The hawks on the board held sway over the doves until Giuliani gave an ultimatum. Following the directors' rejection of a settlement on Dec. 19, Giuliani phoned Joseph the next day and promised that unless the board swiftly came to terms, the firm would be indicted at 4 p.m. Wednesday, Dec. 21. That took some of the remaining fight out of Joseph, who had taken to sporting a lapel button emblazoned with the word STRESS. After holding late-night talks between Giuliani and Drexel attorneys in which the proposed criminal penalty was pared from $700 million to $650 million, Joseph called the board back into session at 2:30 p.m. Wednesday. By 4:30 p.m., the board agreed to Giuliani's terms.

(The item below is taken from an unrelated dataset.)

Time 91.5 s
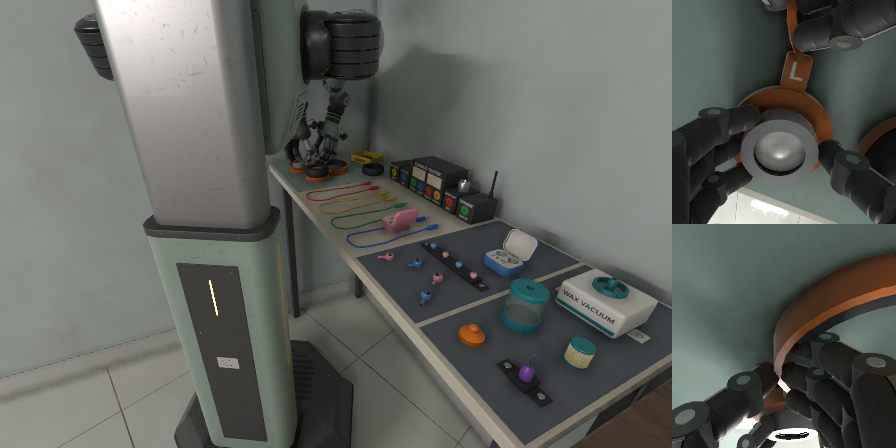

The Government consented to limit the plea agreement to less severe and fewer offenses than those detailed in the SEC case against the investment house, which described a pervasive pattern of illicit practices in Drexel's junk-bond department. As in the SEC case, the criminal charges focused on dealings with Boesky from 1984 to 1986. Included in the SEC litany of complaints were insider trading, "parking" stocks to conceal their true ownership, and schemes to gouge Drexel's own customers.

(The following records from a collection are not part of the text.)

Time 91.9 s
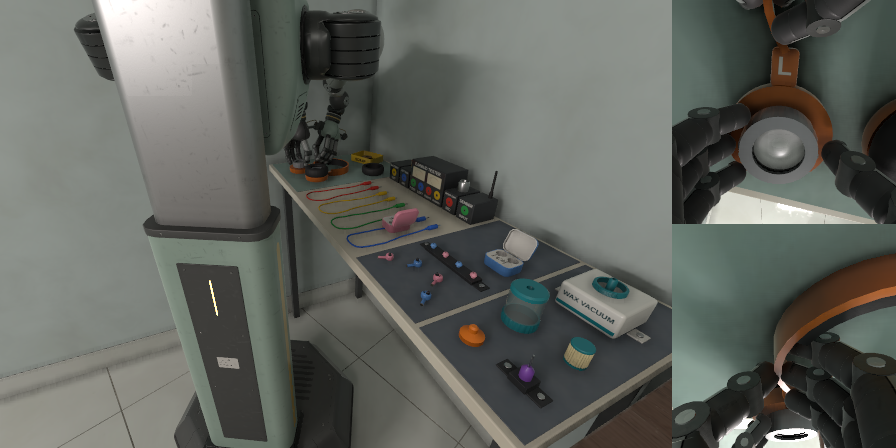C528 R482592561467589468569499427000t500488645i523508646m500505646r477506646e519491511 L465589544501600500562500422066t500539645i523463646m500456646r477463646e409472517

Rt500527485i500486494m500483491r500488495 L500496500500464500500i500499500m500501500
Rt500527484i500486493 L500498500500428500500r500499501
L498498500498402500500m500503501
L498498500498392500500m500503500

If the criminal agreement had been broader, Drexel might never have agreed to it out of fear that the guilty pleas would have given Drexel's alleged victims a better chance of winning lawsuits against the firm. Even now, the $350 million that the Government plans to set aside to meet damage claims may barely cover the awards that could arise from the 13 class-action suits already lodged against the company.

For Giuliani, the Drexel settlement was the most heralded part of a dramatic three-way sweep. Hours before the deal was announced, a federal grand jury in Manhattan indicted Paul Bilzerian, 38, a raider who won control of the Singer Co. in a $1 billion buyout last February. If convicted of fraud, conspiracy and other charges that arose from earlier takeover tries, Bilzerian would face a maximum of 60 years in prison and at least $3 million in fines. On the same day, testimony began in the Manhattan trial of GAF Corp., a chemical and building-products company, which is charged with inflating the price of Union Carbide stock that it sold after failing to acquire Carbide in 1986.

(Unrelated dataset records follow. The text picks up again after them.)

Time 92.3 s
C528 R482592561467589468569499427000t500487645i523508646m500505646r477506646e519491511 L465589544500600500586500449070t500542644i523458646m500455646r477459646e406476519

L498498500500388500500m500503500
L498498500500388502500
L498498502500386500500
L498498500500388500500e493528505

But the Government's big prize was Drexel, which must now face life as a confessed felon. Said Congressman Edward Markey, a Massachusetts Democrat who heads a House subcommittee that covers finance: "We now know that the single most financially successful Wall Street firm of the 1980s in large measure built its fortune on the foundation of criminality."

Such broadsides will die down, but it may take Drexel a long time to restore its prestige and competitive position. The firm's share of new junk-bond issues has slipped from nearly 80% in the mid-1980s to some 25% today. That puts Drexel barely ahead of Goldman, Sachs and Morgan Stanley, its main rivals. Drexel may suffer a brain drain as well, losing not only Milken but also his loyalists. Moreover, Milken is so much the mastermind that clients may balk at trusting his understudies who remain.

Yet Drexel still displays its characteristic moxie. The firm is handling a $3.5 billion junk-bond offering as part of the $25 billion leveraged buyout of RJR Nabisco. For its share in financing history's largest takeover, Drexel expects to take in $229 million before expenses. Many clients still profess their allegiance. Says raider and oilman Pickens, who relied on Drexel's financing clout to make bids for Gulf Corp. and Phillips Petroleum: "I have the highest regard for Fred Joseph."

To help burnish its image, Drexel has been courting Howard Baker, the former Senator and White House chief of staff, as a possible new chairman or CEO. Joseph may step aside after the settlement is complete. Without a forceful new leader of unquestioned integrity, the company is in danger of losing morale and momentum -- and something else as well. Mike Milken engendered an innovative spirit at Drexel. If the company is to thrive once again, it must somehow preserve that spirit while at the same time escaping the darker side of his legacy.